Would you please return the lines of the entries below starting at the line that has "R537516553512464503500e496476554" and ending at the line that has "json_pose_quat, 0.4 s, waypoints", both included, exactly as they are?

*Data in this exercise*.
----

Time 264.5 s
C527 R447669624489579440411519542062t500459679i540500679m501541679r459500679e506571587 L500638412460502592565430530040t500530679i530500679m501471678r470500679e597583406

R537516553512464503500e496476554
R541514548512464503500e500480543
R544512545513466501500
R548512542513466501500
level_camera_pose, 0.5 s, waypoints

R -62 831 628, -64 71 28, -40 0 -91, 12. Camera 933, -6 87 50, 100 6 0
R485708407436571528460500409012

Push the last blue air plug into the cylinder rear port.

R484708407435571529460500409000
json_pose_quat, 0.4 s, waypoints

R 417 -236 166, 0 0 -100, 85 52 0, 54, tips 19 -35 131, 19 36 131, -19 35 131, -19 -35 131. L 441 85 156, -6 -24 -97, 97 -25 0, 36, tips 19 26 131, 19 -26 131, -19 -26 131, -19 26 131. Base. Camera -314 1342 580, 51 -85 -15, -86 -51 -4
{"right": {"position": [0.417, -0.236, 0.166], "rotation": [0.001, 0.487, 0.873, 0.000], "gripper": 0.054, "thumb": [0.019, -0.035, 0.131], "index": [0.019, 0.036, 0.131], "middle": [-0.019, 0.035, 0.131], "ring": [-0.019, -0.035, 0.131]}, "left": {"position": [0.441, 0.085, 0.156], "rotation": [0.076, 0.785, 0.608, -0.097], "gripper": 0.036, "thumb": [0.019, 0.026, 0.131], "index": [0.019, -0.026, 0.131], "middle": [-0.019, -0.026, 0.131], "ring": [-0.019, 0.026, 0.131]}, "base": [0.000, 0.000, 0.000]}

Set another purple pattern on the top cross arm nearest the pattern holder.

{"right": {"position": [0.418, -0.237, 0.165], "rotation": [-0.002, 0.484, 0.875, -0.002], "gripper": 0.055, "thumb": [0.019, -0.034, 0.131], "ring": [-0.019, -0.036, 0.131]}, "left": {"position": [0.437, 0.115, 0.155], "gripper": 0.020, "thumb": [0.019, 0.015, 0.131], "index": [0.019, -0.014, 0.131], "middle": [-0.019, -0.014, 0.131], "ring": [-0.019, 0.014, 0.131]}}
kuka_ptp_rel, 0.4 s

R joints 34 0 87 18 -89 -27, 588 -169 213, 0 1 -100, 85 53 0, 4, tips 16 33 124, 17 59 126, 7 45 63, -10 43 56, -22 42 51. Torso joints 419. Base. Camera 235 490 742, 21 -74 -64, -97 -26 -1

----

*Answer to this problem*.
R537516553512464503500e496476554
R541514548512464503500e500480543
R544512545513466501500
R548512542513466501500
level_camera_pose, 0.5 s, waypoints

R -62 831 628, -64 71 28, -40 0 -91, 12. Camera 933, -6 87 50, 100 6 0
R485708407436571528460500409012

Push the last blue air plug into the cylinder rear port.

R484708407435571529460500409000
json_pose_quat, 0.4 s, waypoints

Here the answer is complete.